A violência das redes sociais é também um capítulo a parte desse fenômeno do aumento e da modificação das violências gerais e que, de alguma forma, tem se tornado presente na cultura brasileira: a intransigência no debate, o menosprezo à democracia, a falta de visão de sociedade diversa, a perseguição às minorias, ao diferente e aos setores que são vulneráveis. Onde alguém que discorda de alguém diz que o outro devia morrer. Defende olho por olho, dente por dente, enquanto reivindica o amor. Tem-se debatido abertamente na sociedade brasileira a decisão de que se torne legítimo defender uma sociedade não plural, não diversa, onde é cada um por si e onde cada um atira em quem lhe ferir qualquer direito. As novidades negativas de uma sociedade que trabalha em cima do medo, do individualismo, do preconceito e do ataque aos diferentes, vão gerando doenças e deformações que não são da nossa cultura e tradição. O que aconteceu em Suzano não é da tradição brasileira, não é comum, não é normal. Não é mais uma violência brasileira, porque sim, a sociedade brasileira é historicamente violenta e opressiva, ela tem uma história de sangue e de barbaridades, infelizmente. Mas certas modalidades de violência, como a que vimos hoje, são novidade na nossa história. Esse movimento de raiva e de ódio tem esses grandes, terríveis e assustadores momentos, mas tem também os momentos menos chocantes, mas cotidianos, de uma sociedade que vai, passo a passo, se brutalizando. A nossa construção social tem estado extremamente vulnerável a esses momentos que chocam a todos.
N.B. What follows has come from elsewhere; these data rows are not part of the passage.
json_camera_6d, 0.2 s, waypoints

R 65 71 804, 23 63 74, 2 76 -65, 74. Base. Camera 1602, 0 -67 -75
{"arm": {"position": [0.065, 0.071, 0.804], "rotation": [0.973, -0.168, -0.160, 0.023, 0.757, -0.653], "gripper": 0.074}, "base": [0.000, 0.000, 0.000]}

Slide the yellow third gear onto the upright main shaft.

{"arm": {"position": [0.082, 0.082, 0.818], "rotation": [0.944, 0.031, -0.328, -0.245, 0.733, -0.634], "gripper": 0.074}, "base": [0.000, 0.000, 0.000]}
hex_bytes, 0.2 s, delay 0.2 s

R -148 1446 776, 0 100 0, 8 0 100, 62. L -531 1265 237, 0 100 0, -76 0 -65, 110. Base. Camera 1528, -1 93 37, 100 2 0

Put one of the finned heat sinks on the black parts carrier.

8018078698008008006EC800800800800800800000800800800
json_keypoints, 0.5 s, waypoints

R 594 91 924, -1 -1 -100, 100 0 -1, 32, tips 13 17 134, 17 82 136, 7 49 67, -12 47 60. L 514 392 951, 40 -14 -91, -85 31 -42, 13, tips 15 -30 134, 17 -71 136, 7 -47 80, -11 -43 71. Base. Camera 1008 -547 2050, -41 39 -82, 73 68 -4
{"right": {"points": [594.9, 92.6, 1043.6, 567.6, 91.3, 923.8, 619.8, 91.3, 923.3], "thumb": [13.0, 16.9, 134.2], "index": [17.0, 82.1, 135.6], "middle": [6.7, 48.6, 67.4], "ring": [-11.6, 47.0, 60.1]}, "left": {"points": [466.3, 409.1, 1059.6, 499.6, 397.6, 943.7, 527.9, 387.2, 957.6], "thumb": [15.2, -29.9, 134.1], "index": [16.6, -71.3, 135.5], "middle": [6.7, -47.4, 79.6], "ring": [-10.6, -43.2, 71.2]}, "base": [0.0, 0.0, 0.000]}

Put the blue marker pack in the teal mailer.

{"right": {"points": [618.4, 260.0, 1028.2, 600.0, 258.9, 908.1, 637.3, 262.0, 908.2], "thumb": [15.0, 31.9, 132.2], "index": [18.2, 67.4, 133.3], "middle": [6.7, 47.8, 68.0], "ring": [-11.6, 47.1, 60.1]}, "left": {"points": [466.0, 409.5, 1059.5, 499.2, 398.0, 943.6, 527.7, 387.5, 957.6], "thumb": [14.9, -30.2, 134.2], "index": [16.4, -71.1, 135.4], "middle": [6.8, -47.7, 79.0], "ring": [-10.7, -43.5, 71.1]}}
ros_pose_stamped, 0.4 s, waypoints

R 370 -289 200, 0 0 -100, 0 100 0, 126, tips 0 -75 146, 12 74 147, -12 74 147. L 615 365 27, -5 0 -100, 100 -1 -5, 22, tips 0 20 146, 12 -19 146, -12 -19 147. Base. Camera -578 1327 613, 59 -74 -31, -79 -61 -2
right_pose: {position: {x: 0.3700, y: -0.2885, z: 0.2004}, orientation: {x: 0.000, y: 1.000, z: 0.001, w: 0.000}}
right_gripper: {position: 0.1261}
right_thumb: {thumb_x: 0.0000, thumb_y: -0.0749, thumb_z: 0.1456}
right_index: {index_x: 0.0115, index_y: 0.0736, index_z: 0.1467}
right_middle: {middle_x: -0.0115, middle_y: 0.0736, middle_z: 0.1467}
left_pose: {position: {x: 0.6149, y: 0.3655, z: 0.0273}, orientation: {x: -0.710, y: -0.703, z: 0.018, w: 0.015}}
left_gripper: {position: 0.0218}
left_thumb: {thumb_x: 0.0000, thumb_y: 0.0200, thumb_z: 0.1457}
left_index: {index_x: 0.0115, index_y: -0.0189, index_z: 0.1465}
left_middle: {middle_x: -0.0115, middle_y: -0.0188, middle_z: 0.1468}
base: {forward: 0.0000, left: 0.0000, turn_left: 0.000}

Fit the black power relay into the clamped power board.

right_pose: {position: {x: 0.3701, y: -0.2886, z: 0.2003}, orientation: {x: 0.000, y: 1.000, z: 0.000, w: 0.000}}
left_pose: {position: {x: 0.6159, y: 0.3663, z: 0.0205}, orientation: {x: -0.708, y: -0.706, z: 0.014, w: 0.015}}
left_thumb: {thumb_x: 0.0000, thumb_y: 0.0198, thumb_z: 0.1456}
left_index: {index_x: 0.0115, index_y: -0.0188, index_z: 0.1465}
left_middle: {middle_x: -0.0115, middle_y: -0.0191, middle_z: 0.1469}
Estamos vendo a construção de uma sociedade que escolhe retratar lésbicas, gays e transexuais como sendo pessoas que estão atacando os direitos das outras, ao invés de compreender que sofrem violência específica e tentar construir um cenário de solidariedade, entendimento e justiça, numa equação onde haja espaço para todas e todos, para as diversidades e para quem pretende viver de forma religiosa a sua pessoalidade e também para quem decida que é ateu, por exemplo. Que dê espaço para quem decida viver o seu amor de certa maneira, com certo tipo de família, onde todas sejam respeitadas e não caçadas e perseguidas. Uma sociedade que não ache que vai resolver os problemas colocando uma arma na cintura. Valores consagrados para a humanidade há séculos parecem agora desafiados em um retrocesso sem tamanho. Verifiquem suas consciências. O espalhamento de milhões de armas por milhões de pessoas diferentes, com cabeças diferentes, trará, de fato, mais segurança ou mais tragédias como a de Suzano? Fica a reflexão.